As shown in FIGS. 33 and 33b, reinforcing mesh 1050 has a main section 1052 in a form of planar sheet, and has at least one overhang section 1054 integrally extending from the main section in the lateral direction of the wall panel beyond elongated stud 1040. In construction of a wall, multiple wall panels 1010 are placed one next to another with the web sections of the studs of two immediate adjacent wall panels against each other, and with the overhang section 1054 of the reinforcing mesh of one panel overlaying with the main section of the reinforcing mesh of the immediate adjacent wall panel. As such, a wall assembly is formed with overlapping reinforcing meshes between wall panels throughout the assembly. Using the prefabricated wall panels of the present invention increases construction speed and substantially reduces time and labor cost in securing separate reinforcing meshes onto the wall panels. It also provides consistency in quality of the reinforced wall structure.

In one embodiment, the overhang section 1054 is bent away from the main section 1052 in the direction away from the wall panel into a separate plane distanced from and in parallel with the main section 1052, as can be seen in FIGS. 33 and 33b. The distance between the plane of the overhang section 1054 and the plane of the main section 1052 is preferably no less than and about the thickness of the reinforcing mesh. With the preformed bent, when multiple wall panels 1010 are placed one next to another in construction of a wall, as described above, the overhang section 1054 of one wall panel can be conveniently overlaid in parallel with and in direct contact with the main section of the reinforcing mesh of the immediate adjacent wall panel.
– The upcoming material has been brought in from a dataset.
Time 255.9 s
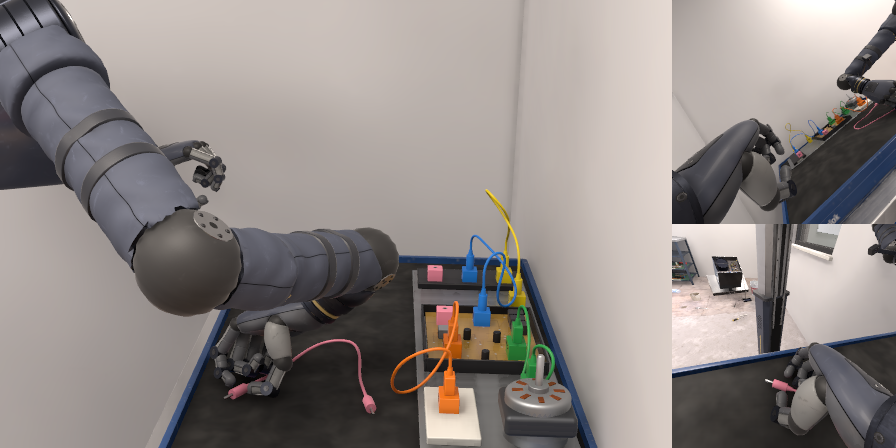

Suitable reinforcing mesh includes metal mesh, basalt mesh, plastic mesh, or other materials suitable for construction. Existing construction mesh materials can be used for the purpose of the present invention.

As further shown in FIGS. 33-33b, wall panel 1010 further comprises an elongated top support plate 1070 fastened to the upper ends of the studs on the inner side of the wall panel across a full width of the wall panel. In one embodiment, top support plate 1070 has a right angle profile or in a form of reversed L-shape, with one side of the top support plate disposed on top of the upper ends of the studs and another side disposed against the inner flanges 1025,1045 of the studs (see FIG. 34a). As described above, in construction of a wall, multiple wall panels 1010 are placed one next to another with the web sections of the studs of two immediate adjacent wall panels against each other to form a wall assembly. In the assembly, top support plates of the wall panels are aligned linearly, which forms a track. A header beam is placed on the track and supported by the wall panels. A roofing structure or a floor is then placed on and supported by the header beam.
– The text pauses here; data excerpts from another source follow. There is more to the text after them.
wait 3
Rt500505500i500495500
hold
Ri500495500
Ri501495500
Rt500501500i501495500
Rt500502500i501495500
As further shown in FIGS. 33-33b, optionally wall panel 1010 may further comprise a drywall panel 1030 preassembled to inner flanges 1025,1045 of the studs. As shown in FIG. 33b, the drywall panel is secured outside of top support plate 1070.

Moreover, same as described in the embodiment shown in FIG. 1, wall panel 1010 further comprises fasten means to fasten the elongated studs and the insulation boards together. In one embodiment, strapping bands 90 are used, as shown by dotted line in FIGS. 33-33a and 34-34a. Drywall panel 1030 and reinforcing mesh 1050 are secured outside of the strapping bands. Furthermore, as described above wall panel 1010 can further include spacers between the insulation board and the outer flanges of the studs to maintain the distance therebetween.

Additionally, wall panel 1010 can further include one or more electrical wires, electrical outlets, plumbing pipes, other needed utility components or combinations thereof, preassembled in the insulation board on the inner side of the wall panel. As illustrated in FIGS. 35-36b, two electrical wires 14 and two electrical sockets 15 are preassembled in the insulation board. In the embodiment shown, the free ends of electrical wires 14 exit from the top and the bottom of insulation board 1060, respectively, which can be connected to an electrical power source of the building to be constructed. As further shown in FIG. 36b, the top support plate 1070 may include a cutout 1078 to permit the electric wire 14 to exit therefrom.

FIGS. 37 and 37a illustrate a wall panel 1010 including tab water pipes 16 and drain pipe 17 preassembled in an insulation board 1060 from the inner side of the wall panel. As shown in FIG. 37a, top support plate 1070 has two through-holes 1079 permitting water pipes 16 to pass through. As shown, to support the outlets of the plumbing pipes an amounting plate 19 is secured to inner flanges 1025,1045 of the studs.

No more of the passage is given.